Generalist Large Language Models (LLMs), such as GPT-4, have shown considerable promise in various domains, including medical diagnosis. Rare diseases, affecting approximately 300 million people worldwide, often have unsatisfactory clinical diagnosis rates primarily due to a lack of experienced physicians and the complexity of differentiating among many rare diseases. In this context, recent news such as "ChatGPT correctly diagnosed a 4-year-old's rare disease after 17 doctors failed" underscore LLMs' potential, yet underexplored, role in clinically diagnosing rare diseases. To bridge this research gap, we introduce RareBench, a pioneering benchmark designed to systematically evaluate the capabilities of LLMs on 4 critical dimensions within the realm of rare diseases. Meanwhile, we have compiled the largest open-source dataset on rare disease patients, establishing a benchmark for future studies in this domain. To facilitate differential diagnosis of rare diseases, we develop a dynamic few-shot prompt methodology, leveraging a comprehensive rare disease knowledge graph synthesized from multiple knowledge bases, significantly enhancing LLMs' diagnostic performance. Moreover, we present an exhaustive comparative study of GPT-4's diagnostic capabilities against those of specialist physicians. Our experimental findings underscore the promising potential of integrating LLMs into the clinical diagnostic process for rare diseases. This paves the way for exciting possibilities in future advancements in this field.

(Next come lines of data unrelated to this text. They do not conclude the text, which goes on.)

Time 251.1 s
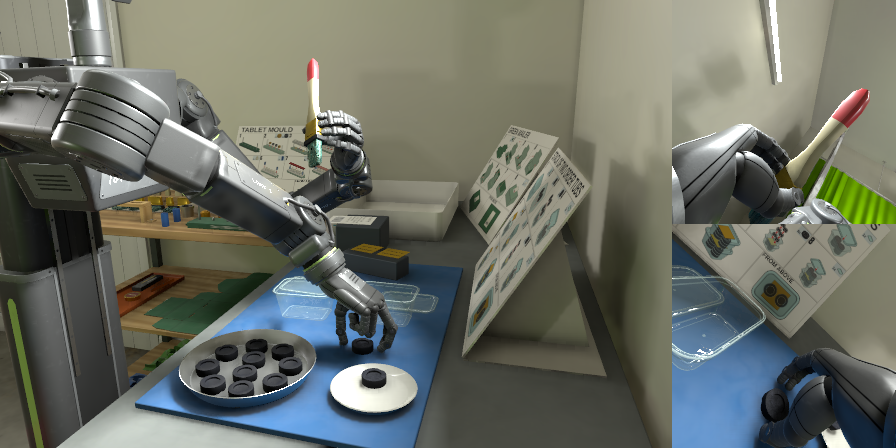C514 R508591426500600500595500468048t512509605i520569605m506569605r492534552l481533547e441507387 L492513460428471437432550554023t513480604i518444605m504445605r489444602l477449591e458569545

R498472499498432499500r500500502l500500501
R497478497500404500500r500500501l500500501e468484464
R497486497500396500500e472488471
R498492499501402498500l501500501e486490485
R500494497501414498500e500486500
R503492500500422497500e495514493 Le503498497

翻译：通用型大型语言模型（如GPT-4）在包括医疗诊断在内的多个领域展现出显著潜力。罕见病影响全球约3亿人口，由于经验丰富的医师匮乏及多种罕见病鉴别诊断的复杂性，其临床确诊率长期处于较低水平。在此背景下，"ChatGPT在17位医生误诊后正确诊断4岁儿童罕见病"等近期新闻凸显了LLMs在罕见病临床诊断中尚未充分发掘的潜力。为填补这一研究空白，我们提出RareBench——首个系统评估LLMs在罕见病领域四个关键维度能力的开创性基准。同时，我们构建了迄今最大的罕见病患者开源数据集，为后续研究建立基准。为促进罕见病鉴别诊断，我们开发了动态少样本提示方法，该方法整合多知识库形成的综合罕见病知识图谱，显著提升了LLMs的诊断表现。此外，我们开展专项对比研究，系统比较GPT-4与专科医师的诊断能力。实验结果表明，将LLMs整合至罕见病临床诊断流程具有广阔应用前景，为该领域未来发展开辟了令人振奋的新可能。